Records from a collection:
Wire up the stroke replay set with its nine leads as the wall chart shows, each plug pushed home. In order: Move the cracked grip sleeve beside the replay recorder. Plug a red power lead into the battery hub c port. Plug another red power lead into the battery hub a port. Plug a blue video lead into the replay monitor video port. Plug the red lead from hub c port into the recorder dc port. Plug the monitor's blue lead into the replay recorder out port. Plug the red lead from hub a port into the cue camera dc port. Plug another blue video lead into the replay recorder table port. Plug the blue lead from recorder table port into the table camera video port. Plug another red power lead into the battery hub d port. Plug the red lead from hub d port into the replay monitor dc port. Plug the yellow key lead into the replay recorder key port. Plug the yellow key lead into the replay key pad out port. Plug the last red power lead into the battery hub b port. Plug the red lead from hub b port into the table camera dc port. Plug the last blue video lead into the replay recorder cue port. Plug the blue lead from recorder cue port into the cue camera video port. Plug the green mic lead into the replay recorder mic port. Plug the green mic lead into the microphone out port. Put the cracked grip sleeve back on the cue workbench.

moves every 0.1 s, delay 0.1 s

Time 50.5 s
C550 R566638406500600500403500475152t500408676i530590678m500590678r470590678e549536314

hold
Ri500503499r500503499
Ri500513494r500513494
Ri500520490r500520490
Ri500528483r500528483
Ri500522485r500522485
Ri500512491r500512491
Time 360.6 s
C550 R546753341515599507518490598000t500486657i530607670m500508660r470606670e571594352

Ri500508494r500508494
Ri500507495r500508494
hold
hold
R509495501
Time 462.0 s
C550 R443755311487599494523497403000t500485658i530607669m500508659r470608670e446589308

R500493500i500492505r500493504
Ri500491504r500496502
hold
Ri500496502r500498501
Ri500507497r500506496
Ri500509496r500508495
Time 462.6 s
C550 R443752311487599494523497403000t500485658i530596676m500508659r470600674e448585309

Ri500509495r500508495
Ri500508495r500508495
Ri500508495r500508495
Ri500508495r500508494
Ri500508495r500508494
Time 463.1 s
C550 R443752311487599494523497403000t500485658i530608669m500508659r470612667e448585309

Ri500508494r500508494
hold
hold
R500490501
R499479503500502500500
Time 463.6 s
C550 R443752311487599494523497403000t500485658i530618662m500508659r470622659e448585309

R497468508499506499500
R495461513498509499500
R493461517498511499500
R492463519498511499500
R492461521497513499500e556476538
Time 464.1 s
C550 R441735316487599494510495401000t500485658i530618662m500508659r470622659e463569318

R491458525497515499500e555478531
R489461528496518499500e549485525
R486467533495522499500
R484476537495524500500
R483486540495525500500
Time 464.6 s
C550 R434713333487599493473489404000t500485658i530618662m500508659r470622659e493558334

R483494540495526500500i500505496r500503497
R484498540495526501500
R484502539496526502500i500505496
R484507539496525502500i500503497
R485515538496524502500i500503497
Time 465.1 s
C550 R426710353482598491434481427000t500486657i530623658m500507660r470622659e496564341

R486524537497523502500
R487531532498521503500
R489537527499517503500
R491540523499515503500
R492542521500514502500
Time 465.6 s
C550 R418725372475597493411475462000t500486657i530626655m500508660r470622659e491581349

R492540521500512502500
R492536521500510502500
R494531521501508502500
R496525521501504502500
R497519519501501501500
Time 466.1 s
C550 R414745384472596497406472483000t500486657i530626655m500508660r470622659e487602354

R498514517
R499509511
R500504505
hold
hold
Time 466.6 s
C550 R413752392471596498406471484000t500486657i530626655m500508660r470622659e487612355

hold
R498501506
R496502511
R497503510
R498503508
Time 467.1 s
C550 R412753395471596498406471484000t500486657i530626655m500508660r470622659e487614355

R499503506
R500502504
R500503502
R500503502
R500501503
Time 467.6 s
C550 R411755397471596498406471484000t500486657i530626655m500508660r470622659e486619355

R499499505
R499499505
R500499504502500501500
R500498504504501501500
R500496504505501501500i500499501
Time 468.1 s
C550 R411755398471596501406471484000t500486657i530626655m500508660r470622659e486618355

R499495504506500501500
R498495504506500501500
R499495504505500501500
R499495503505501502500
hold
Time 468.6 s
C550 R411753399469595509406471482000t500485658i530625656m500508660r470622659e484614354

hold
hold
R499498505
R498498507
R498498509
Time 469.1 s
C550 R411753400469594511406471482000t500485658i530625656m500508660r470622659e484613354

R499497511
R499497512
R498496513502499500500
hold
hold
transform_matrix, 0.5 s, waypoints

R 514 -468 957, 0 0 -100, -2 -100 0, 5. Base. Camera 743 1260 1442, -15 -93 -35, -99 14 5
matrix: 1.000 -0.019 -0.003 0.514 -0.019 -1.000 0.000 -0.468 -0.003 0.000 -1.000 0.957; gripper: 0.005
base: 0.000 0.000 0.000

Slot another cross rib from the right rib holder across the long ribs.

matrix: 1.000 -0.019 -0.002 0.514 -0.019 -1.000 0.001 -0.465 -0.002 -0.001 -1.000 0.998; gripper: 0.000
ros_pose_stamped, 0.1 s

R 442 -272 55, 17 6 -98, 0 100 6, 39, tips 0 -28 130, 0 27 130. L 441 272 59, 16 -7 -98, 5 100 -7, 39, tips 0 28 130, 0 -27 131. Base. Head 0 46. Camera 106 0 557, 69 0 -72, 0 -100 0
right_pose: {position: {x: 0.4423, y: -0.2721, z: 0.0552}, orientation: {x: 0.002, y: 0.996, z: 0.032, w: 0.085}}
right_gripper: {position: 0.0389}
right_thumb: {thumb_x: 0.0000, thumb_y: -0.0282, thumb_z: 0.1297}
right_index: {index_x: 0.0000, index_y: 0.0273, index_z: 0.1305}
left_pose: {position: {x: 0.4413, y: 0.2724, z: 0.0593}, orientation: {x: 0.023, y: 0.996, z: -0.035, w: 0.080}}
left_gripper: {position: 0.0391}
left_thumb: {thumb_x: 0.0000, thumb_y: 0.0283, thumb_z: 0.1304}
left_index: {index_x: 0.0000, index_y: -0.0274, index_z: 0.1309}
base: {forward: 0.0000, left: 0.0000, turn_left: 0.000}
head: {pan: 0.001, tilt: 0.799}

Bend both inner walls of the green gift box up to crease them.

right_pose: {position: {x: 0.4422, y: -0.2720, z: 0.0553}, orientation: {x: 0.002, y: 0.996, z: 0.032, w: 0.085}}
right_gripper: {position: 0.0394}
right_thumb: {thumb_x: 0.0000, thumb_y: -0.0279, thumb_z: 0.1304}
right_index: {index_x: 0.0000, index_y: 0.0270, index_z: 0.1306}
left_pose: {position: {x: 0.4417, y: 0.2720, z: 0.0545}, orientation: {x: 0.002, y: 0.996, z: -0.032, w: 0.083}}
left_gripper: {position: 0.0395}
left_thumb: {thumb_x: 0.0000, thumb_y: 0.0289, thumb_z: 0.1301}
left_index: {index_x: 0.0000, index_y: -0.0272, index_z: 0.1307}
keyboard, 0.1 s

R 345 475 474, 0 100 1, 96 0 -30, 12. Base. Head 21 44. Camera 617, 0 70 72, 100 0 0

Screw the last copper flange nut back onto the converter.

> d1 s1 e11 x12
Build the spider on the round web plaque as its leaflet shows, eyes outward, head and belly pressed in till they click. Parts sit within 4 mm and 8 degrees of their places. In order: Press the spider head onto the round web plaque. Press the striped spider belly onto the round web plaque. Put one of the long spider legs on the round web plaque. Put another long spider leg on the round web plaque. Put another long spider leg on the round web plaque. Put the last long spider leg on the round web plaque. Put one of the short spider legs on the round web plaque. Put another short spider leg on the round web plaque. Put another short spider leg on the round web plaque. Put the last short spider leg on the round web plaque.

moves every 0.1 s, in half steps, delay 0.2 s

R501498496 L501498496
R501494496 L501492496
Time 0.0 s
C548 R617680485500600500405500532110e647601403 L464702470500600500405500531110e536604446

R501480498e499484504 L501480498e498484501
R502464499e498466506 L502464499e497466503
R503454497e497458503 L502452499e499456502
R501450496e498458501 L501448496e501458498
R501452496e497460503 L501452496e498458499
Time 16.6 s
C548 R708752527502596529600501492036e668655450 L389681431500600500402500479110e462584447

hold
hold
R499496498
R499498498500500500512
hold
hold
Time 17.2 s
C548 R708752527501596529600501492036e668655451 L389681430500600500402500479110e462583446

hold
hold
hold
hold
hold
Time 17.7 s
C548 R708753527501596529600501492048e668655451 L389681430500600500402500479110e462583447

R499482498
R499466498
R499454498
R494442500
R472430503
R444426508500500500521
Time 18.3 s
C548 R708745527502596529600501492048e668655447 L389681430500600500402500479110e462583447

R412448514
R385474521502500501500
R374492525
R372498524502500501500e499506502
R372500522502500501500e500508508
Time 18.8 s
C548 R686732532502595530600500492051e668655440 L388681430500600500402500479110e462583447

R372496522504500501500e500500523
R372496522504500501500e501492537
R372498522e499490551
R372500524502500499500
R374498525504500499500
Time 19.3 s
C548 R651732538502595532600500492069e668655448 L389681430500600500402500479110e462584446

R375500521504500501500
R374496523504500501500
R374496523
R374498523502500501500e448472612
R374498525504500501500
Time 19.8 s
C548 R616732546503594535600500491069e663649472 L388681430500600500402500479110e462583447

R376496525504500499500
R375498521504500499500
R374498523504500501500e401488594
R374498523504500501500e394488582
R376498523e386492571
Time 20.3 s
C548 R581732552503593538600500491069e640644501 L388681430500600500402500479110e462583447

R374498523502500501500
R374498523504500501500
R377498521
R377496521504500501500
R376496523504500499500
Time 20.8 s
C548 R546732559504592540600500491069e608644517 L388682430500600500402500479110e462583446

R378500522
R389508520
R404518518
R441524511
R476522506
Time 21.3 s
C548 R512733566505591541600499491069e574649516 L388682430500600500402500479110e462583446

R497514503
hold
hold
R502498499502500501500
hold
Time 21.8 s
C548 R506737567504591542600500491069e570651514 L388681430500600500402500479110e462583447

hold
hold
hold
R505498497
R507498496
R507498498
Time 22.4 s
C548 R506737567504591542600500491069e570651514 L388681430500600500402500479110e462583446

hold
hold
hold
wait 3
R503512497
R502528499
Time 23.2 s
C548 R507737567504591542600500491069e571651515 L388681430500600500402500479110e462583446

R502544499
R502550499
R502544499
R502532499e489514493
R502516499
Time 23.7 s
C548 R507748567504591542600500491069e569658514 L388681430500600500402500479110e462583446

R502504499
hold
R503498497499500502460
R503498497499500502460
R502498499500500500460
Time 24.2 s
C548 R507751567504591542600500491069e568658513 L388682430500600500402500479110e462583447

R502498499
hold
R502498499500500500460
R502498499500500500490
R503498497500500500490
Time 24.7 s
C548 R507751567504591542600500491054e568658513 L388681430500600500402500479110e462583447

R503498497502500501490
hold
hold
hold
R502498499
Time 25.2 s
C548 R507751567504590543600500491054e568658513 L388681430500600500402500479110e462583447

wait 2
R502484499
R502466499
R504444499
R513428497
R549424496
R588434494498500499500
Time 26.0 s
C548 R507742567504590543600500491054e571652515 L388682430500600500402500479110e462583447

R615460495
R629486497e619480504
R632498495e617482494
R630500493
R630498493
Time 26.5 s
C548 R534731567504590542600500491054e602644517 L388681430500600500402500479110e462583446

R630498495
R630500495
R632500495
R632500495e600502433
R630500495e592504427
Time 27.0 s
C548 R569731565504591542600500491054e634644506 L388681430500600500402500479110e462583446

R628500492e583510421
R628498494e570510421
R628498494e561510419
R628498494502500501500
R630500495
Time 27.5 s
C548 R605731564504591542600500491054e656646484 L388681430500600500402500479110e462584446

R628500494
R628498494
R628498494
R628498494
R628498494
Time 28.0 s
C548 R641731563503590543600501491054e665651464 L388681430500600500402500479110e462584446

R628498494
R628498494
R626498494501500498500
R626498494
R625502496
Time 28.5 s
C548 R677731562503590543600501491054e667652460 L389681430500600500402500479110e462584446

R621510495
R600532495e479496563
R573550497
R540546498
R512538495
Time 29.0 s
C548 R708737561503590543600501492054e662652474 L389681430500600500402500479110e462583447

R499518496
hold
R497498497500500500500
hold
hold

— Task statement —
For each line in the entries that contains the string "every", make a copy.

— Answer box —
moves every 0.1 s, delay 0.1 s
moves every 0.1 s, in half steps, delay 0.2 s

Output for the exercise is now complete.